For double-labeling with BrdU and NeuN (Figs 6 and 7), following the incubation in HCl, sections were incubated in antibodies for BrdU (rat, 1 : 200, Abcam Ltd, Cambridge, UK) and NeuN (mouse, 1 : 200, Chemicon) overnight at 4 °C, then incubated in biotinylated anti-rat IgG antibody (donkey, 1 : 500, Jackson) and finally Alexa Fluor 488-conjugated anti-mouse IgG antibody (goat, 1 : 500, Molecular Probes) for 2 h at room temperature. The BrdU signal was amplified with an ABC system, and visualized by rhodamine-labeled thyramide (PerkinElmer).

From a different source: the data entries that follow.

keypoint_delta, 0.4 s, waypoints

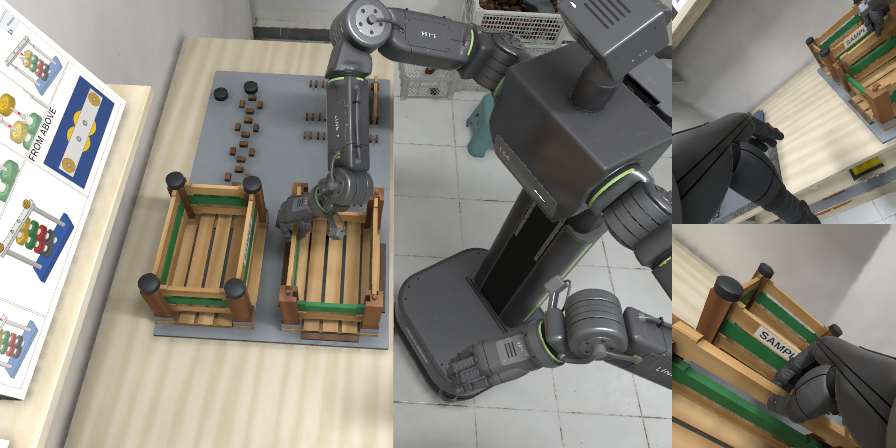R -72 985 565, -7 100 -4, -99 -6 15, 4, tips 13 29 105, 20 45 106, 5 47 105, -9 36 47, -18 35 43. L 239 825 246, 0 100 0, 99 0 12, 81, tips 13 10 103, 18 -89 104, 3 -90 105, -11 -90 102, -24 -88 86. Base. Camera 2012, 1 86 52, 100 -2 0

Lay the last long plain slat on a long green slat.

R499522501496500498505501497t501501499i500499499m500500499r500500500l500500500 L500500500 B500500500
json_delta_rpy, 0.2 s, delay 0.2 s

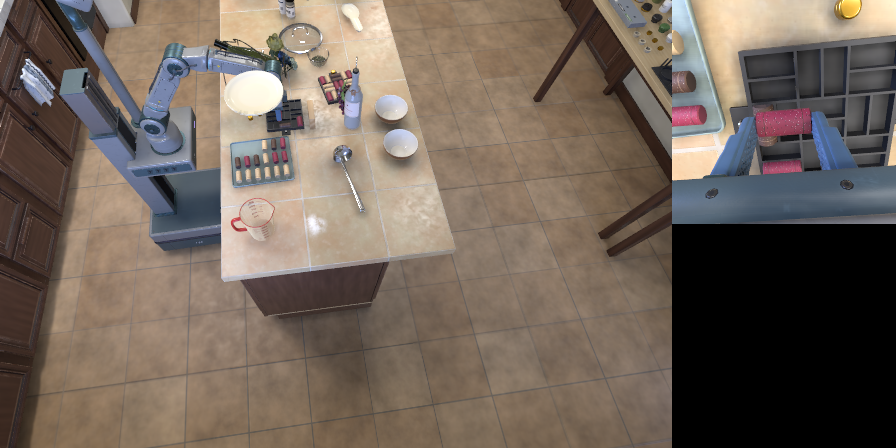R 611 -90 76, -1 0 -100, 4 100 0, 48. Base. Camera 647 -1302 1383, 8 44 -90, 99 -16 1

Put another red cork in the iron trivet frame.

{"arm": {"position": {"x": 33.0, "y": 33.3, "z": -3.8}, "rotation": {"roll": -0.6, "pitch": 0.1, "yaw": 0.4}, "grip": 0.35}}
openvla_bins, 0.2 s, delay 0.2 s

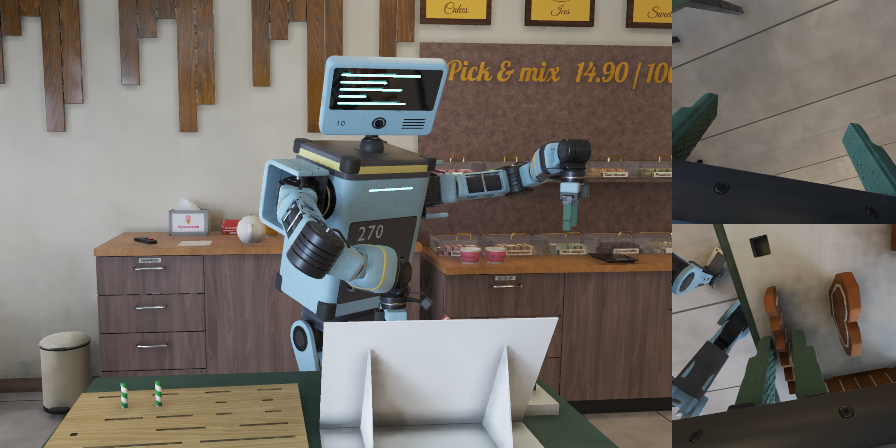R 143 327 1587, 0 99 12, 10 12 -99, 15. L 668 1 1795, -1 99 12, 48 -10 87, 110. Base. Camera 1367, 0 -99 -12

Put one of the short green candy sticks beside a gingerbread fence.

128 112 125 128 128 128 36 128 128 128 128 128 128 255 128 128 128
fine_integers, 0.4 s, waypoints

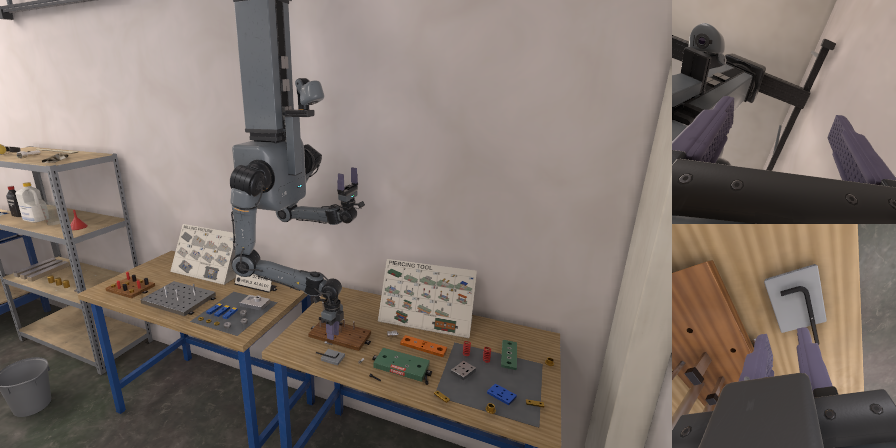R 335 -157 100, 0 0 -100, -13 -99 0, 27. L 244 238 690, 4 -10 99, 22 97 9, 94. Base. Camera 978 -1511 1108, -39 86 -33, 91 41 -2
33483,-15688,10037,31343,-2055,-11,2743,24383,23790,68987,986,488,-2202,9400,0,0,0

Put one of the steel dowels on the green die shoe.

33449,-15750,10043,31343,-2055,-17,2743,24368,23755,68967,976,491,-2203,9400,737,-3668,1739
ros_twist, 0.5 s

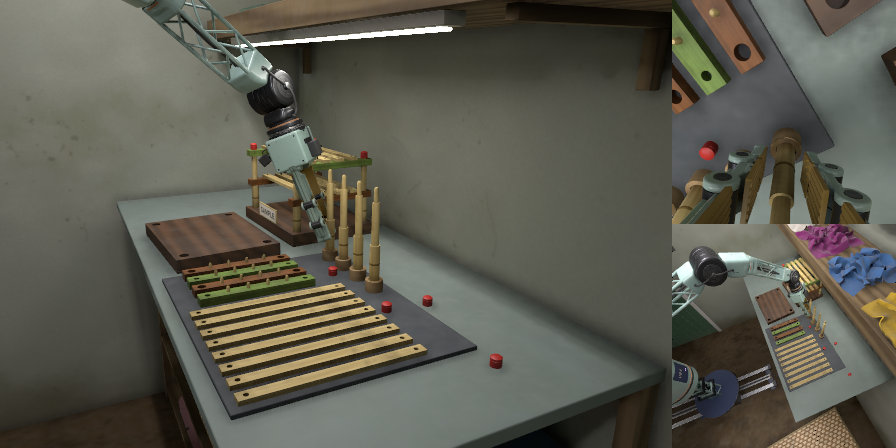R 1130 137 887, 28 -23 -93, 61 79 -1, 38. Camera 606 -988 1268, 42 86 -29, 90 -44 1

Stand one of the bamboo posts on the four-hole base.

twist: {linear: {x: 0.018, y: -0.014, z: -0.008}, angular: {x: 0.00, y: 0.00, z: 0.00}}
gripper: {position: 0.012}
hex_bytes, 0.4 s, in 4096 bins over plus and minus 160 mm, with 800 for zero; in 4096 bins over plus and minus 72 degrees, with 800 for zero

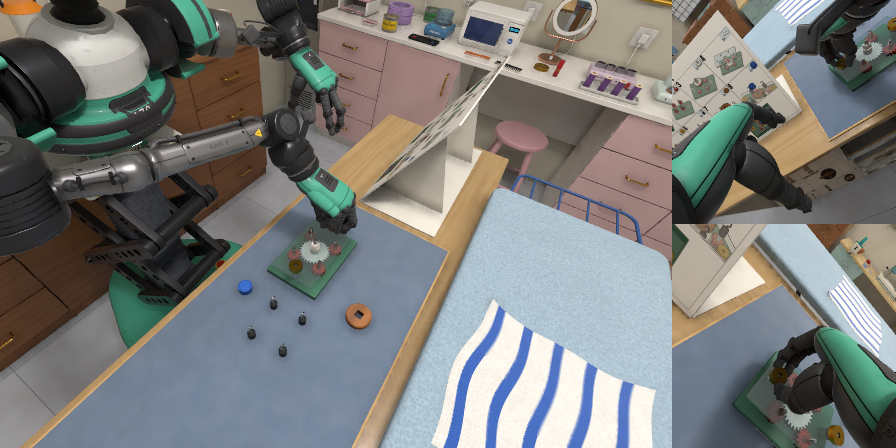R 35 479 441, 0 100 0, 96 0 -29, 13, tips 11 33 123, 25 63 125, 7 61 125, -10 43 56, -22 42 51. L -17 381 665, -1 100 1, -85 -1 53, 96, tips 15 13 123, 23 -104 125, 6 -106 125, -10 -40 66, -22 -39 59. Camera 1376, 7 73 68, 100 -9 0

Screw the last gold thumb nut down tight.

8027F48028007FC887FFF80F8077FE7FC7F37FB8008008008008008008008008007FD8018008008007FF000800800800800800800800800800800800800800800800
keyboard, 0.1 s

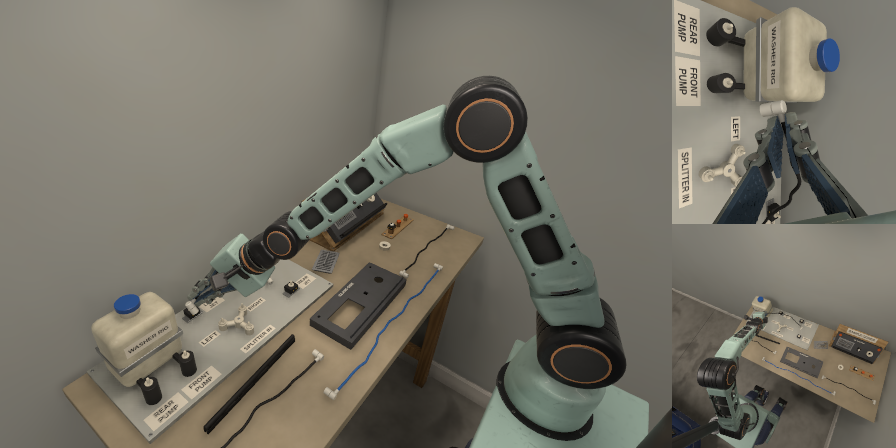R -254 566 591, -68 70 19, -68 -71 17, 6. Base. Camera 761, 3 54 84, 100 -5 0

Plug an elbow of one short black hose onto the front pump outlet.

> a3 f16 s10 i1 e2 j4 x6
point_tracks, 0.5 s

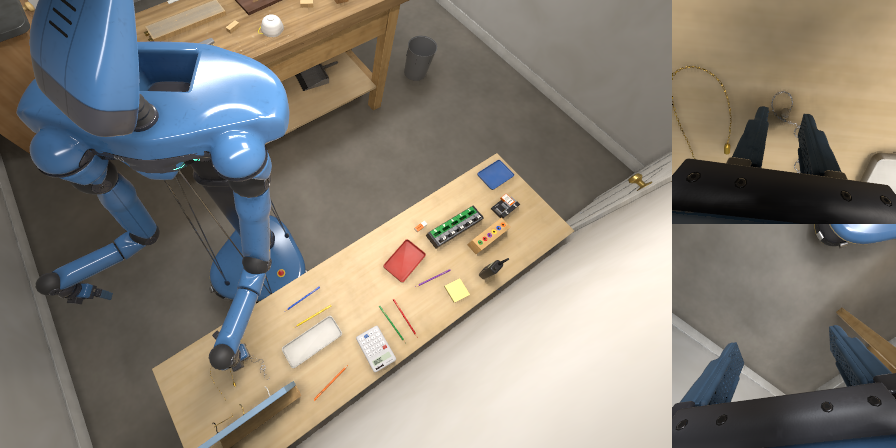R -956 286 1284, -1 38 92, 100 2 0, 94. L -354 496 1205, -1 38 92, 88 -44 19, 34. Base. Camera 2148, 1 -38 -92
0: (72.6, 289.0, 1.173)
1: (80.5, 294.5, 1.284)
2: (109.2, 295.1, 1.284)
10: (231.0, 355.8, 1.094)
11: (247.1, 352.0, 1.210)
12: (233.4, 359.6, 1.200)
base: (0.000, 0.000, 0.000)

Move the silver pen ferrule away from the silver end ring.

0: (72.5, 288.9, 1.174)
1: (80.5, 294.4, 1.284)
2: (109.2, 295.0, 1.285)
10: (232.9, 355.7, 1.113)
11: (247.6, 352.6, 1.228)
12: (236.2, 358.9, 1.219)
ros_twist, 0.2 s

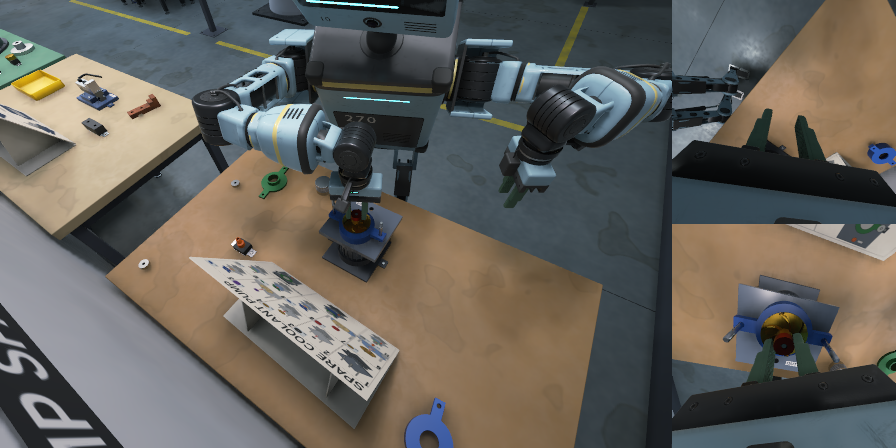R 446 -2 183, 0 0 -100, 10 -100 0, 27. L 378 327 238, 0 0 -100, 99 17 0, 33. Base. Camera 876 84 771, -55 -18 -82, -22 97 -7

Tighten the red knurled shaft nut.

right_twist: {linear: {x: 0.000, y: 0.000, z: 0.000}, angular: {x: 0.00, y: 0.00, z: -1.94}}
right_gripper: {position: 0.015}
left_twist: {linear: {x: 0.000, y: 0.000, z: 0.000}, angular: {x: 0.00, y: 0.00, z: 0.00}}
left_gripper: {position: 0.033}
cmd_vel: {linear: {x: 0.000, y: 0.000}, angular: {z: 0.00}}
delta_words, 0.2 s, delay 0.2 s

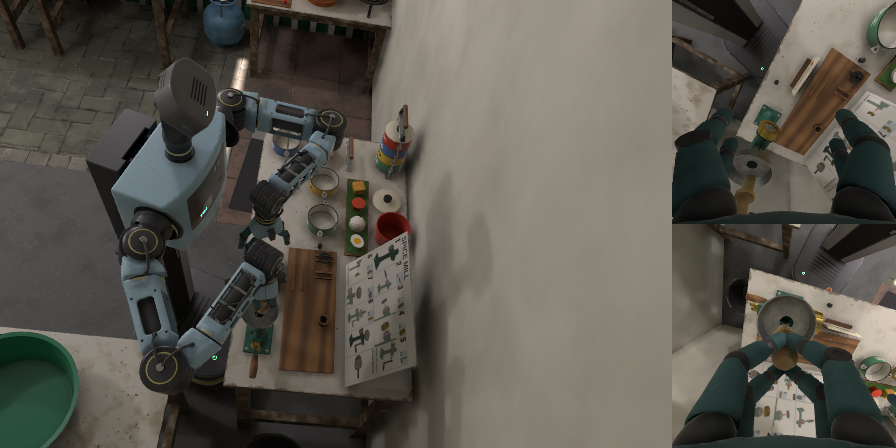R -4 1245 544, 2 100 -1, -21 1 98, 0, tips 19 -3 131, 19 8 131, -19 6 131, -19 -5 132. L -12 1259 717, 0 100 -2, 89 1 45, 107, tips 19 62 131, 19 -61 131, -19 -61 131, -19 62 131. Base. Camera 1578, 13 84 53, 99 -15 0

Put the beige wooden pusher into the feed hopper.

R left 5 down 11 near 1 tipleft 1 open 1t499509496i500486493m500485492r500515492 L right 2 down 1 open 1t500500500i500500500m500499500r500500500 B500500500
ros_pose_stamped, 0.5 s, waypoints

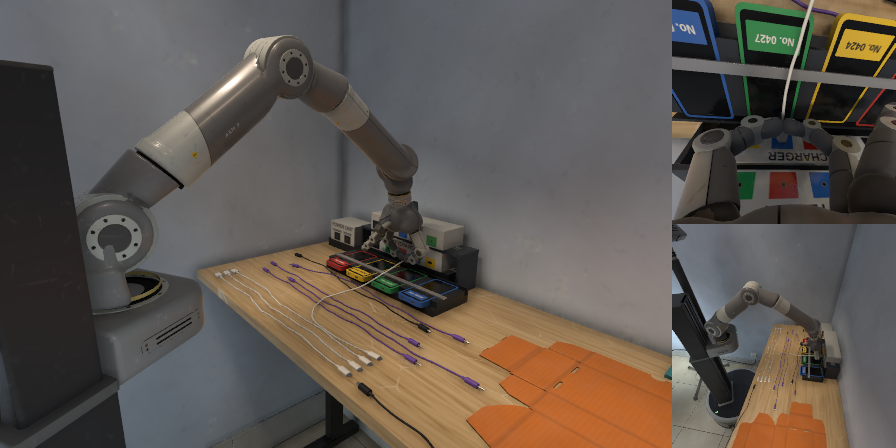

For Ki67 staining (Figs 5 and 7), sections were incubated in anti-Ki67 antibody (rabbit, 1 : 800, Novocastra, Newcastle, UK) overnight at 4 °C, and then in Alexa Fluor 488-conjugated anti-rabbit antibody (goat, 1 : 500, Molecular Probes) for 2 h.
Image processing and quantification
All the slides were coded before quantitative analysis, and the code was not broken until the analysis was complete. Cell counting was consistently performed by the same investigator (NK) blind to the group identification of each section. BrdU-labeled cells in the GCL and SGZ in the DG were counted under 400× magnification (Axioplan 2, Carl Zeiss, Germany). Cell numbers were counted using six or seven 50 µm-thick sections (250 µm apart) per animal. Therefore, the total number of cells in the DG was calculated by multipling the number of cells counted in these sections by six. For the SVZ, RMS and OB, absolute cell numbers were counted and presented. BrdU-labeled cells and Ki67 positive cells in the DG (SGZ and GCL), SVZ, RMS and OB were counted at 400× magnification under a microscope (Axioplan 2, Carl Zeiss, Germany). Pyknotic cells were identified and counted using DG and OB sections stained with Cresyl violet. The areas of the GCL and SGZ in each section were measured using Photoshop (Adobe) to calculate the density of pyknotic cells In the DG. BrdU-labeled cells in the DG and five randomly chosen areas scanned in the OB were captured by confocal laser microscopy (Carl Zeiss, LSM510, C-apochromat 40×/1.20 W objective and C-apochromat 63x/1.20 W objective lenses) to confirm double-labeling with NeuN. Cells were considered double-labeled if colabeling was seen throughout the extent of the nucleus on 1 µm optical sections. Co-localizations of AChR signals with neuronal markers (PSA-NCAM and NeuN) were analyzed on 1.0 µm optical sections, and contacts of ChAT-positive cholinergic fibers on to PSA-NCAM-positive immature neurons were analyzed on 0.4 µm optical sections using confocal laser microscopy (LSM510; Carl Zeiss).
The obtained data were expressed as mean ± SE. Differences between means were determined by one-way anova, followed by the Bonferroni post hoc multiple comparison test. Differences were regarded as statistically significant when P < 0.05.